Why is it always assumed that GC women don't know anyone who is trans?

Hearhoovesthinkzebras · 18/05/2020 16:31

Helmetbymidnight

The poster didn't say they were talking about behaviour inside the toilet - just that girls were avoiding using school toilets because of bullying by boys.

My point is that girls are avoiding using school toilets because of bullying. Even if boys were removed entirely from the equation girls would still avoid using school toilets because of bullying - perpetrated by girls. Yet this is dismissed on every thread because some posters want to make out that bullying is only the fault of boys.

Summerof699 · 18/05/2020 16:33

Yabu. I want a female space for toilets, changing rooms etc.

cactus2020 · 18/05/2020 16:34

I care. It is not transphobia. It's caring about women and girls, and believing that we all have equal rights.
And OP originally threw up their hands in horror at criticism of Juno Dawson.
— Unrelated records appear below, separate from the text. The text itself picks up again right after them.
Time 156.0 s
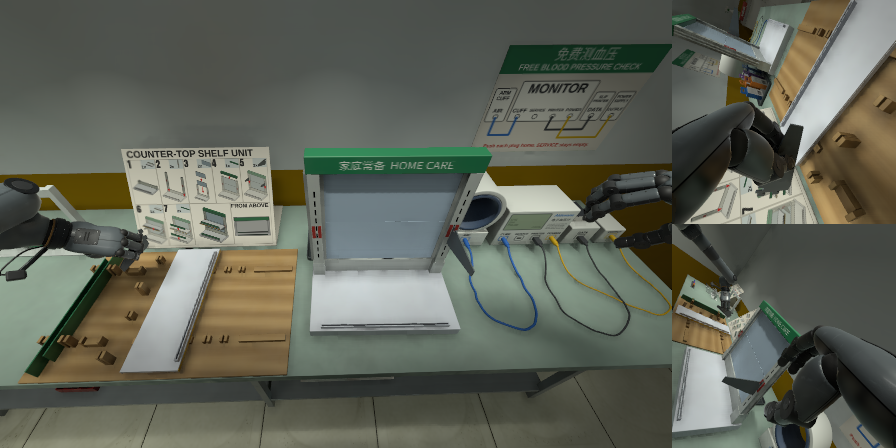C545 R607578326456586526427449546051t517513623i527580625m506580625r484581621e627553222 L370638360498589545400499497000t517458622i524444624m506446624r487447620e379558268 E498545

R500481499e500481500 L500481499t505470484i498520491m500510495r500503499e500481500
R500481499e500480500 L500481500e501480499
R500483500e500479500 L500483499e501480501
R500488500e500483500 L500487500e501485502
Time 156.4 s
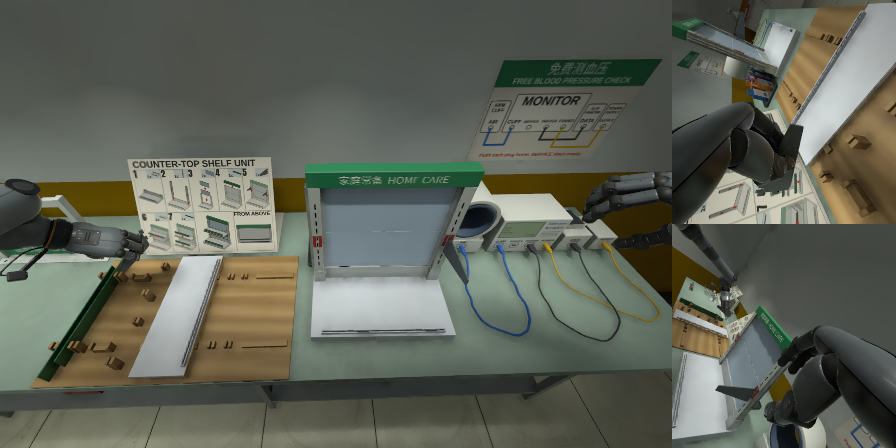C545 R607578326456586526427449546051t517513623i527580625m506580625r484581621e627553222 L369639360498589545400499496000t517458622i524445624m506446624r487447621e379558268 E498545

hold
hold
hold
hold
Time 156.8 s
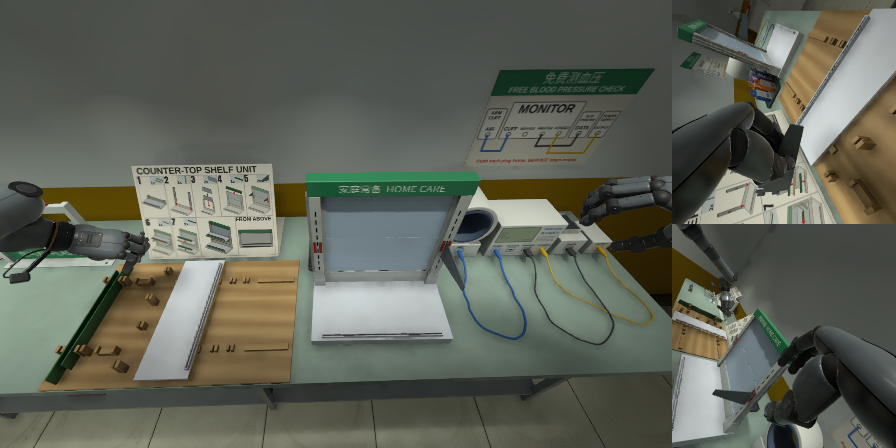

If you bother to read the Feminism thread about that author, the criticism is very reasonable, and is about their misogyny, and creepy male-gaze language about young girls. Same criticism would be made of anyone writing in that way, and we are allowed to review/critique/comment on this stuff.

LemonadeAndDaisyChains · 18/05/2020 16:35

. My friends who are transmen look like men and use male facilities

According to some posters on here though, they've said trans men are more than welcome in the female toilets because they're biologically female.
Which brings me to you saying they look like men, but to some "they can always tell" - that's clearly not the case then, is it?

Hearhoovesthinkzebras · 18/05/2020 16:37

My friends who are transmen look like men and use male facilities.

So, my understanding of the views of many on here is that these trans men are welcome to use the female toilets. If that is the case, how are we to know whether the male looking person in the women's toilet is a man, a trans man or a trans woman?

This argument being put forward that trans women shouldn't be allowed because a predatory man might disguise himself in order to access the women's toilets is surely blown out if the water if you say that trans men can use the women's toilets? What stops the same predatory man from simply saying he's a trans man should he be challenged? No need to do any disguising is there?

Helmetbymidnight · 18/05/2020 16:37

Yet this is dismissed on every thread because some posters want to make out that bullying is only the fault of boys.

i have never seen anyone on this thread or any other claim that only boys bully Confused
why would they- it would be easy to disprove.

so your point is that girls may not have single sex spaces (even though we know some wont use mixed facilities, even though we want them for safety, privacy and dignity) because girls bully girls too?

thats laughable.

TyroSaysMeow · 18/05/2020 16:39

I mean, if TWAW then it follows that WATW.

Not necessarily. An analogy: all Scottish people are people, but that doesn't mean all people are Scottish people.

But certainly if TWAW then Ws theoretically have the option of being TW.

It's this bit that shows Lemonade's thinking though:

I was just questioning how you, who says you are a biological woman, could be a trans woman?

She's distinguishing between female women and male women by labelling the former 'biological' and the latter 'trans'. It demonstrates she knows damned well TWAMale.

Cam2020 · 18/05/2020 16:42

I think it depends of the environment. I've worked in offices where we've had unisex toilets with no problem and had no qualms, about that (small offices, I might add - everyone knew each other). I don't think I'd feel the same way about a bar or nightclub or other public place. I just feel like it's enabling opportunists.

Having said that, if I saw a trans person in the ladies, I wouldn't be bothered and I don't think people should be ostracised or humiliated. I think the risk of men dressing up as women purely to sexually assault women is pretty low and really, what's to stop them anyway?